Almost always because your test documents were cleaner, more consistent, or more representative of ideal cases than your production documents. Testing with a handful of well-formatted invoices from known suppliers doesn't expose the full range of variation in real-world document processing: suppliers who use unusual layouts, documents that were scanned rather than generated digitally, invoices with handwritten corrections, documents from international suppliers with different date and number formatting conventions, or edge cases like invoices with no line items (a single service charge with no table). The practical fix is to build a test set specifically from your most problematic production documents — the ones that have failed before — and use those to validate schema improvements and configuration changes.

How do I know if a wrong extraction is a parser problem or a document quality problem?

Look at the source document. Open the specific document that produced the wrong result and check: can a human reading it easily find the correct value? If yes, and the parser returned something different, it's likely an ambiguous field description or a schema configuration issue. If a human looking at the document would also struggle to identify the correct value — the field is ambiguous, illegible, or genuinely absent — the parser is behaving correctly given the input quality, and the right response is to flag that document for human review rather than expecting the parser to produce a reliable result from unreliable source material. Confidence scores are useful here: a low-confidence result from a poor-quality document is the system working correctly.

Can adding more detail to field descriptions really make a significant difference?

Yes — it's consistently the highest-impact configuration change available. A field named date gives the model one word to interpret; it makes a reasonable guess. A field named invoice_date with description "The date the invoice was issued by the vendor, typically found near the top of the document. Not the due date or payment date." gives the model a complete definition to match against. On documents where multiple dates appear — invoice date, due date, service period start date, PO date — the difference between extracting the right date consistently and extracting a random one comes down entirely to how precisely you've described what you want. For complex documents with many similar fields (financial statements, detailed contracts, multi-party agreements), field descriptions are the primary lever for extraction quality.

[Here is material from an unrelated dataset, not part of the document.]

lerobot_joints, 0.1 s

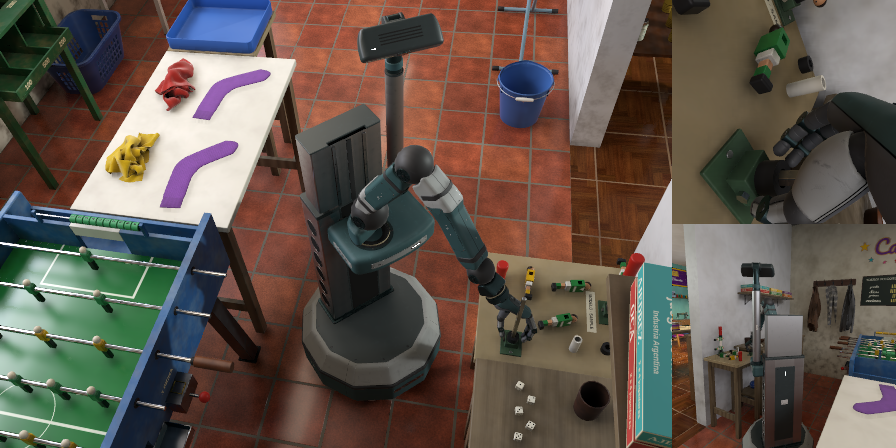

What should I do when extraction fails on a document that's genuinely hard to read?

Route it to human review using confidence score thresholds rather than letting a low-quality extraction reach your downstream systems. Set a threshold below which extracted documents are flagged — a practical starting point is 0.80 confidence — and build a simple review queue where a human can verify or correct the flagged fields before the data is used. This is not a failure of automation — it's the correct architecture for document workflows that include real-world edge cases. The goal of document automation is not to process 100% of documents without human involvement; it's to automate the 90–95% of cases that are straightforward and handle the rest efficiently. Confidence-based routing achieves this without requiring the parser to be perfect on documents that even humans find ambiguous.

Is wrong extraction more common with certain document types?

Yes. Documents with high layout variability, many similar fields, or frequent presence of optional and edge-case fields produce more extraction errors than simple, consistent documents. Invoices from many different suppliers are harder than invoices from one supplier. Contracts with many dated clauses are harder than invoices with one date. Handwritten forms are harder than machine-generated PDFs. Medical records with a mix of printed and handwritten content are harder than either alone. Understanding where your document mix falls on this complexity spectrum helps set appropriate confidence thresholds and validation rules — high-complexity document types warrant lower confidence thresholds and more aggressive human review routing than simple, consistent ones.